SDÜ Rektörü Prof. Dr. Hasan İbicioğlu ise 17 farklı ülkeden ama tek milletten olan edebiyatçıları "Dünyanın gül bahçesi" olarak nitelendirilen Isparta'da ağırlamaktan büyük mutluluk duyduğunu söyledi.
Günümüzde araştırmacıların ortaya koyduğu rakamlara göre, etkili bir iletişim için bir insanın 2 bin 500 kelimeye ihtiyaç duyduğunu dile getiren İbicioğlu şöyle konuştu:
"Bugün ülkelerimizde gençlerimiz 350- 400 kelimeyle konuşuyor. Bu bizim açımızdan üzücü. Bir Aglosakson ülkede 3 bin kelime aktif olarak kullanıyor. Kelimeler pencereler gibidir. Ne kadar çok kelime bilirsen o kadar zengin, farklı, geniş düşünebilirsin. Bu şuna benziyor: İnsanın başının önünde gözleri var, başımızın her tarafında gözler olsaydı dünyayı daha farklı görürdük. İşte kelimeler de beynimizden dışarıya açılan pencereler gibidir. Ne kadar çok açılan pencere olursa o pencerelerden ne kadar çok olursa dış alemi o kadar görürüz. Ne kadar çok dış alem görülürse o kadar bulgular ortaya çıkartırız. 5 bin yıllık geçmişi olan bizlerin kelimeleri yeniden canlandırıp kullanım alanları oluşturmamız gerekiyor. İlerleyen aşamalarda bir kültürel entegrasyon veya dilde, işte, fikirde birliktelik oluşturmak istiyorsak, hepimizin ortak pencereye sahip olmamız ve bu pencerelerden aynı şekilde bakmayı öğrenmemiz gerekir."
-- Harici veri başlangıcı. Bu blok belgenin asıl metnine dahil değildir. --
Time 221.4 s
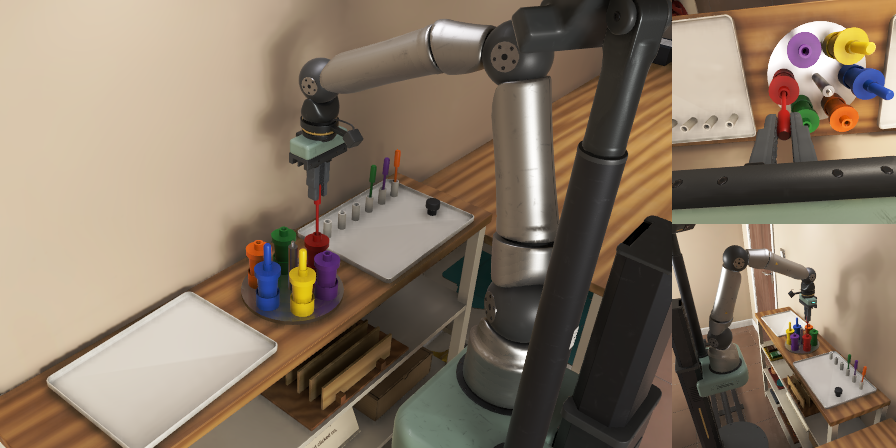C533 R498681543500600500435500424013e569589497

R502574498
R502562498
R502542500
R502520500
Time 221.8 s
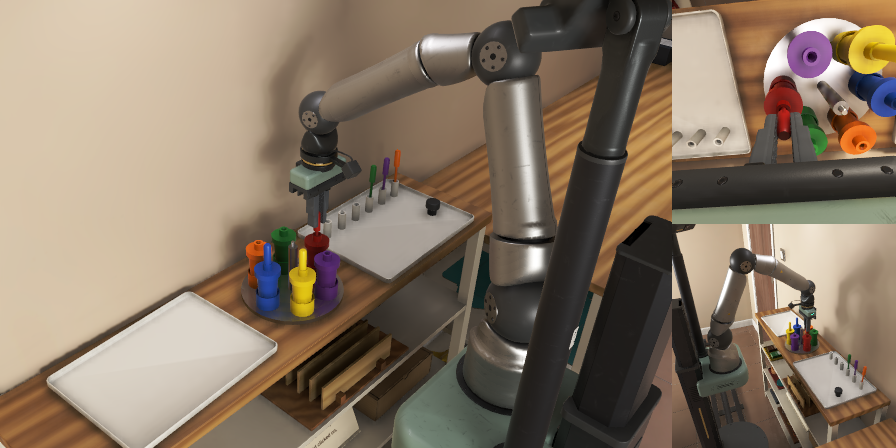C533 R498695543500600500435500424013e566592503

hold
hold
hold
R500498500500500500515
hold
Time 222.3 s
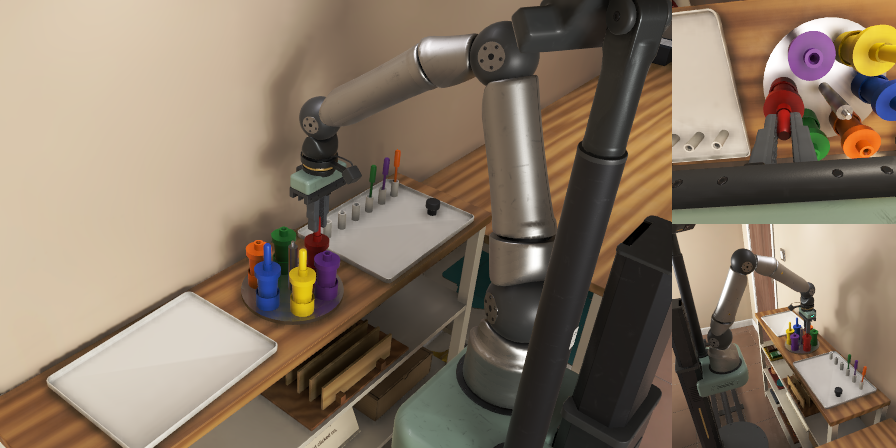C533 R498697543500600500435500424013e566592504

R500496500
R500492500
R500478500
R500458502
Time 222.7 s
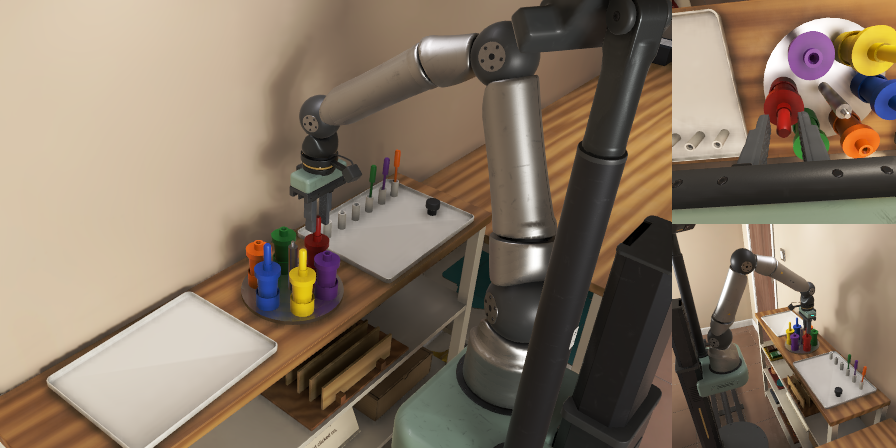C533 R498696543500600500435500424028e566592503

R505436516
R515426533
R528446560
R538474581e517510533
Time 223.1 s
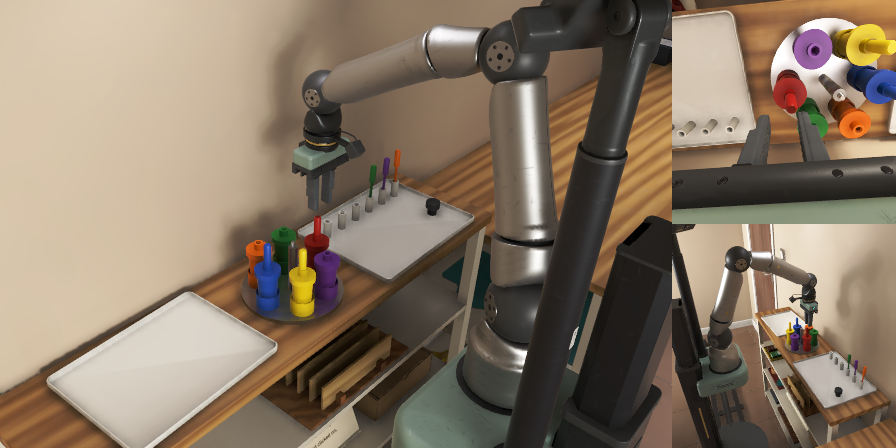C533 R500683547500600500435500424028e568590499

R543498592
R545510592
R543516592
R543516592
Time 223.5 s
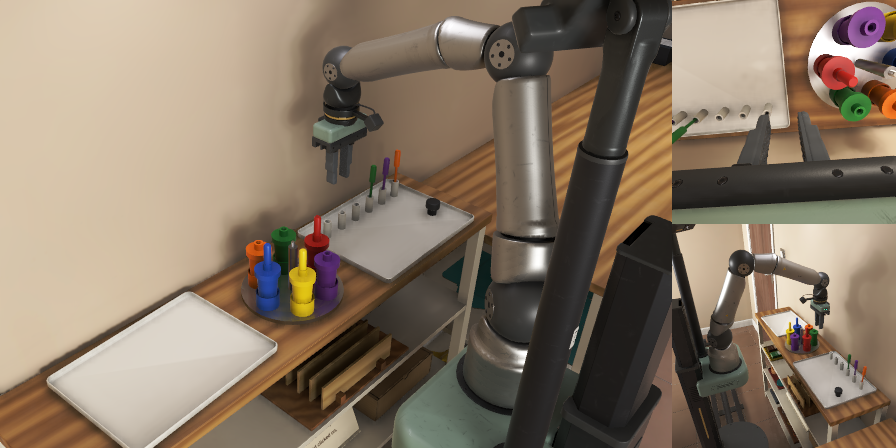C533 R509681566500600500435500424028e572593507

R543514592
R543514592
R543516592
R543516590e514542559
- "Kendi dilini düzgün konuşmayan başka dili öğrenemez"
Türk dünyasının hızlı bir toparlanmaya ihtiyacı olduğunu vurgulayan İbicioğlu, Türkçe'yi her alanda etkin hale getirmek gerektiğini kaydetti.
Türk entellektüellerin batı dillerinden etkilendiğini söyleyen İbicioğlu, şöyle devam etti:
"Gelin görünki entellektüeller batı dillerinden kelimeleri, onları da doğru kullanabilse neyse, bakıyorsunuz, 'tamam' yerine 'okey' diyor. İngilizce'yi de düzgün bilse neyse. Birkaç kelime öğreniyor. Kendi dilini düzgün konuşamayanların başka dilleri konuşması, kültürleri öğrenmesi mümkün değildir. Genç üniversitelilere sesleniyorum. Türkçe'yi iyi konuşmadıkça, Türkçe annenizin ak sütü gibi ağzınızda hela durmadıkça başka dilleri adam gibi öğrenemezsiniz. Kendi kültürüyle komplekse düşmüş bireyin başka kültürlerden öğreneceği hiçbir şey yoktur."
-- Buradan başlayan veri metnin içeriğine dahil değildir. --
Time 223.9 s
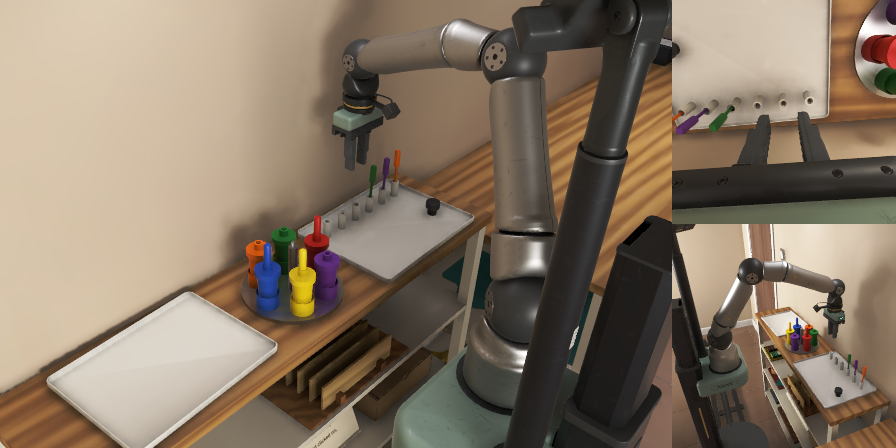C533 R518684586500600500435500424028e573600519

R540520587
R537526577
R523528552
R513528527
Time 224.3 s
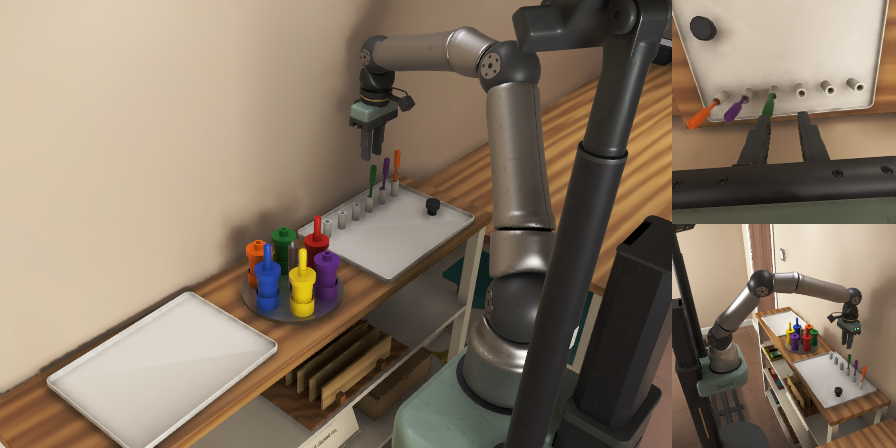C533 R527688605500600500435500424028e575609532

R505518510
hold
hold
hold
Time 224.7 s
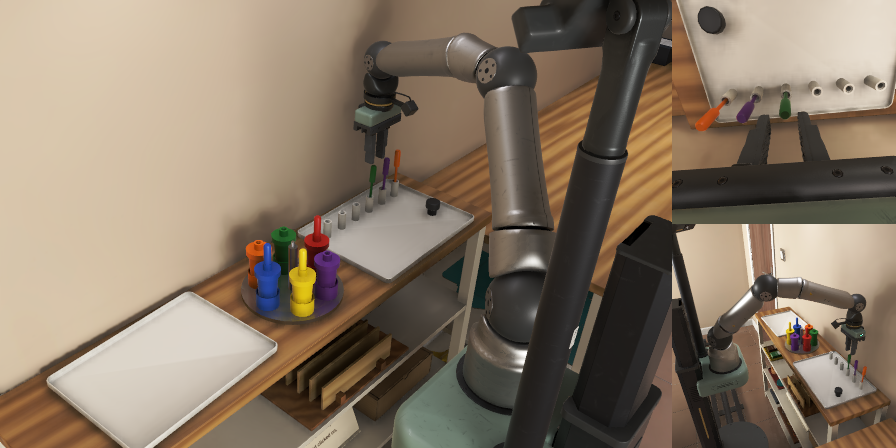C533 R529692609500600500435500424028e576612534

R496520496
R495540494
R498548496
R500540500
Avrasya Yazarlar Birliği Başkanı Yakup Ömeroğlu ise foruma katılan ve "2013 Türk Dünyası Yılın Edebiyat Adamı Ödülü"ne layık görülen Kazak yazar Tölen Abdikov'un kendisine 2. Dünya Savaşında Rus askerlerinin Gothe, Alman askerlerinin ise Tolstoy'u okuduğunu söylediğini anlattı.
Ömeroğlu "Bu tablo uluslararası düzeyde edebiyatın barışı, dostluğu sağlamak için nasıl bir fonksiyon görebileceğinin en açık ifadesi olsa gerek. Şairleri susmuş millet yakınları kaybolmuş yetime benzer. Bugün aramızda halkın vicdanı olmuş yazarlar var. En zor şartlarda hakikati aktaran yazarlarımız var. Onların bilgisiyle Türk dünyası tarihimizi nasıl ele almalı, destanlarımızı nasıl işlemeli, bu değerleri güncel sanata nasıl taşımalıyız ve halkımızın edebiyatını nasıl temsil etmeliyiz, bunları değerlendireceğiz. Böylece insanlığın kültürü daha zenginleşecek. Biz kendi kültürümüzü oraya nasıl aktarabiliriz bunu tartışacağız" diye konuştu.
Forumda Uluslararası Türk Kültürü Teşkilatı (Türksoy) Genel Sekreteri Düsein Kaseinov da Türksoy hakkında bilgi verdi. Kaseinov, "Türksoy, kültür ve sanatın her dalında çeşitli buluşmalar gerçekleştirmek suretiyle Türk halklarının birbirlerini daha yakından tanımasına aracılık etmektedir" dedi.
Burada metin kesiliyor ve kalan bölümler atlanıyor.